While eating pandebono (cheese bread) at one of the Colombian bakeries in Hackensack, Jorge, one of the main organizers of the Festival de la Independencia de Colombia, and who was president of the organization responsible for the event at the time we met, told me about the history and all the work behind this traditional festival. He had already given me a tour of the city, which he knows very well after serving two terms (2005-2009, 2009-2013) as a city council member and as mayor for two of those years.

The preparation for the festival starts very early in the year. In January, Jorge was asked by the business intermediary who organizes U.S. tours for Colombian bands, which one the organization wanted to bring over this year.  The selected band must be good and well-known, like the ones the organization has brought in the past, but money is always an issue. For 2024, there were two offers that Jorge and the other organization members had to weigh. Still, by early May, the group had selected one, and the announcement of this year’s festival on the group webpage and in the media was already out.

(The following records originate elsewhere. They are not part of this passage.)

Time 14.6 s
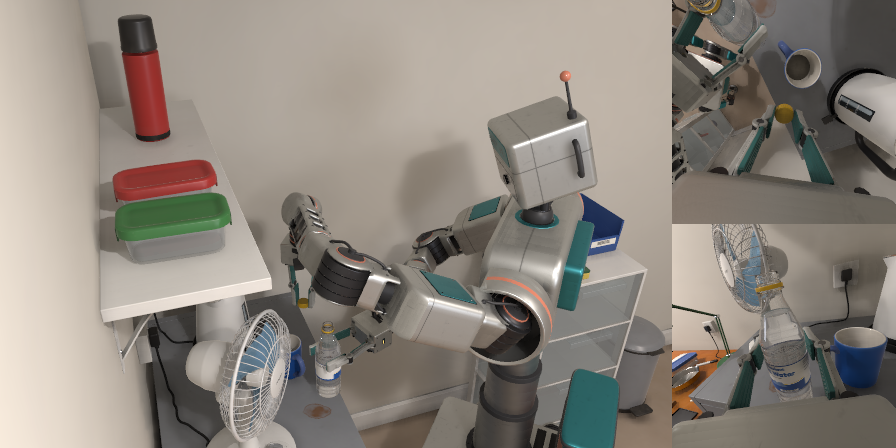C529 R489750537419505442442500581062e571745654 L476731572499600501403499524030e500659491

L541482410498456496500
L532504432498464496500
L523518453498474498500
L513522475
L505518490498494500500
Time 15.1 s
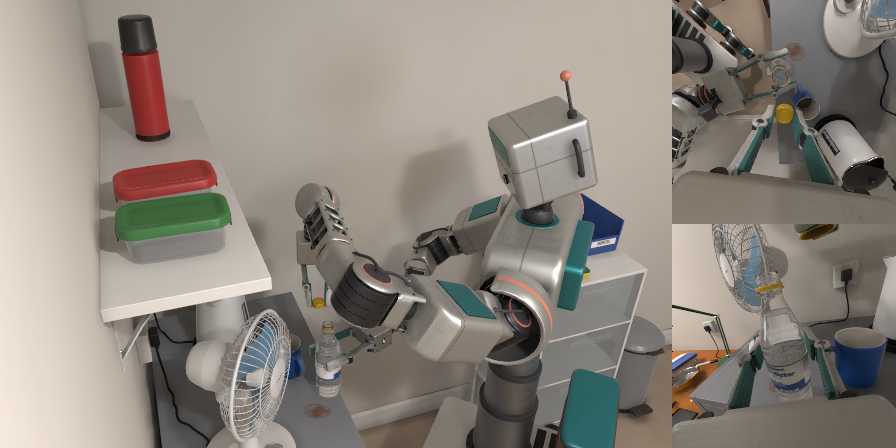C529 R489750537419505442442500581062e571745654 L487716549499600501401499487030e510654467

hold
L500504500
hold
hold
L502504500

In addition to booking the band, the sponsors needed to be contacted, permits from the county needed to be obtained, the police needed to be notified, insurance bought, advertising done, food places sold, portable bathrooms arranged, etc. “Fortunately,” Jorge says, “there is a group of five young guys, well… not really, but in their thirties and forties, who have all the energy to do all that.” In addition to the five board members, there is a group of 15 to 20 volunteers. The preparation goes on for months until the third week of July, when thousands of Colombians and other Latina/os, not only locals but also from the surrounding towns and cities, gather at Overpeck County Park in Leonia, N.J., Bergen County, to participate in the Colombian Independence Day Festival.  People start arriving in the morning, before the festival opening at 10:00 A.M. It is a nice time to celebrate, listen to music, sing, and dance. People bring their families, eat Colombian food, meet friends, and enjoy a nice day at the park.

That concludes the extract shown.